На Востоке не так. Власть, которую имею я, мне дана Богом, и я использую эту власть по наитию. Я император? Мне не надо доказывать, что мои действия честны и справедливы. Всем, включая меня, достаточно того, что я действую по этому вот наитию, данному мне Богом в силу занимаемого мной поста и не подлежащему обсуждению. Что я велю – подлежит исполнению. Конечно, две эти христианские цивилизации, Запад и Византия, не развивались полностью автономно. И у восточных богословов можем найти упоминания о естественном законе.
А если утрировать, мы придем к почти архетипическому восприятию мира. На богословском уровне эти противоречия преодолеваются: технический богословский вопрос. На архетипическом уровне: принцип жизни по правилам и принцип жизни по вертикали власти – не может быть единства. Если я думаю о будущем мира, я понимаю, что Богу не так важно: католики, протестанты, православные… Провидение лепит выражение истины в человечестве через взаимодействие таких пестрых фрагментов, каждый из которых чем-то ценен. В этом церковном многообразии случайных фрагментов нет.

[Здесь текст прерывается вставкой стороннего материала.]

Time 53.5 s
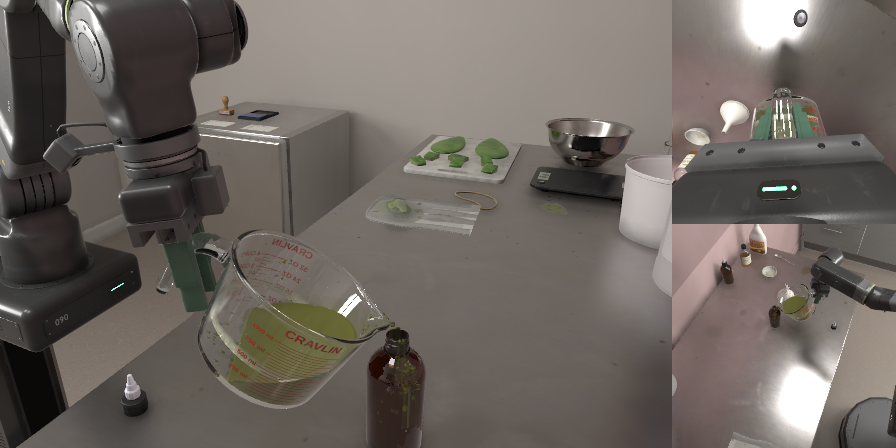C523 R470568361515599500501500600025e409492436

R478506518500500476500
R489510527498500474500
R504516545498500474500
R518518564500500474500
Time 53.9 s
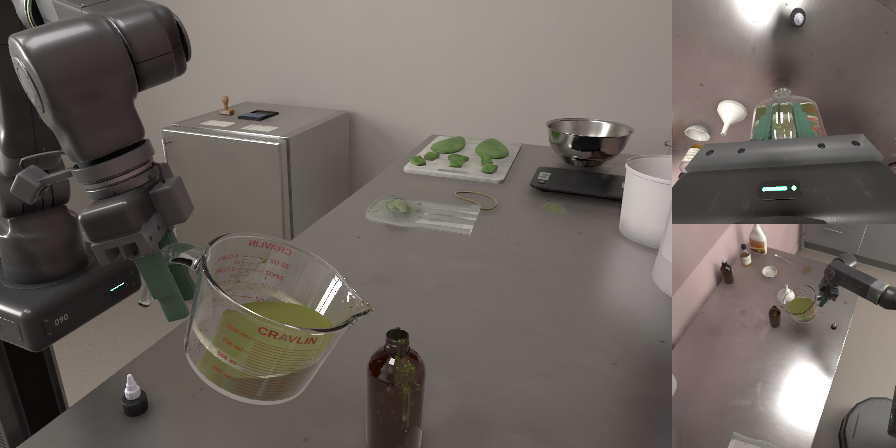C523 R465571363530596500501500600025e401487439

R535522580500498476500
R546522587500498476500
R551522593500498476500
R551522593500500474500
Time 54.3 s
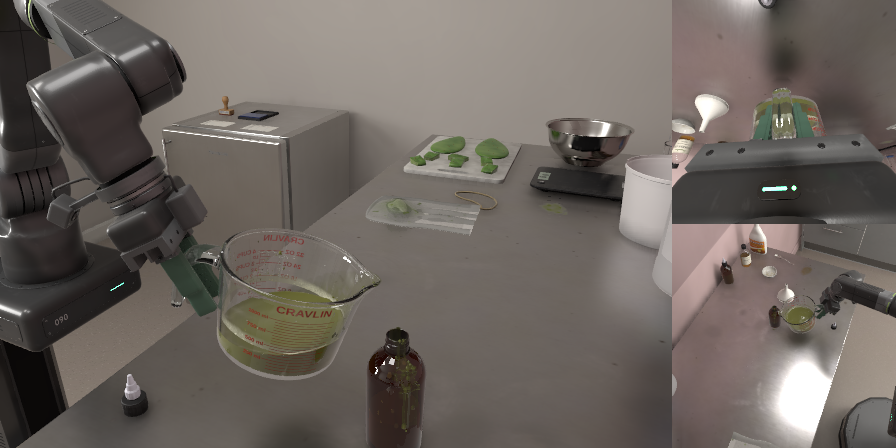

Протестантизм в целом – не ересь, это вариант решения проблемы излишней централизации Церкви. Структура более сетевая, по авторитетам власти и авторитетам учительства. Православие берет своей апофатичностью, тем, что так мало четкого и логически понятного мы можем выразить о Боге, о себе самих – и путь действительно не по разуму и законам, а по озарению, по наитию. При этом каждая из этих церквей более или менее удачно решает какие-то проблемы. Православие более-менее удачно решило проблему женатого и одинокого духовенства. Латинская церковь не смогла это решить.
Сейчас принято критиковать реформу литургии после II Ватиканского собора, критиковать новый чин мессы. Да, без критики нельзя продолжать реформы. Но зачем нужна была эта реформа? Ее цель была – оживить участие людей в богослужении. От двух «тусовок» в одно время в одном месте – духовенства и мирян перейти к их общению в литургии благодаря аспекту трапезы. Это получилось. Другая часть молитвы Церкви – Литургия Часов тоже была преобразована тоже, миряне получили возможность участия в литургической молитве Церкви. Мы можем это ругать, можем пытаться как-то это улучшать. Но сейчас та молитва, что существует в Церкви латинского обряда, разумна – по объему, по соотношению мыслей и слов, мыслей и молчания, слов и способности человека их усвоить. Она разумна. В восточной литургии мы встречаем непрерывный поток слов, и нельзя это назвать словоблудием – это правильные богословские формулы, которые повторяются многократно, бесконечно, они окрашены как мольба, прошение, рабское умоляние. Бог – Отец, но скорее Царь, чем Отец. Он настолько непонятен, что от Него можно ждать любого произвола. Его надо все время умолять. Богородица – такая Заступница, которая может этого Царя в рамках держать.
Может, это проекция моя, но я недавно проходил мимо храма Христа Спасителя. Там меняли барельефы, готовили к установке Богородицу с Младенцем, Она была видна в разных ракурсах, и один был очень похож на цыганку в переходе – лицемерное выпрашивание. И в византийской литургии мне порой чудится это вот. В латинской литургии наоборот, там эта вязь латинских слов, безличностных таких, их можно переставлять в произвольном порядке – эмоциональный смысл не поменяется. И молитвы – не от «нас». Они безличны: «призри на рабов Твоих». Священник говорит от лица «их», а «они» — тут, рядом, это неприлично просто…
Так что работы много, чтобы из этих двух подходов устроить хотя бы в рамках нашей общины что-то созвучное миру, в котором мы призваны жить и свидетельствовать. Спасибо.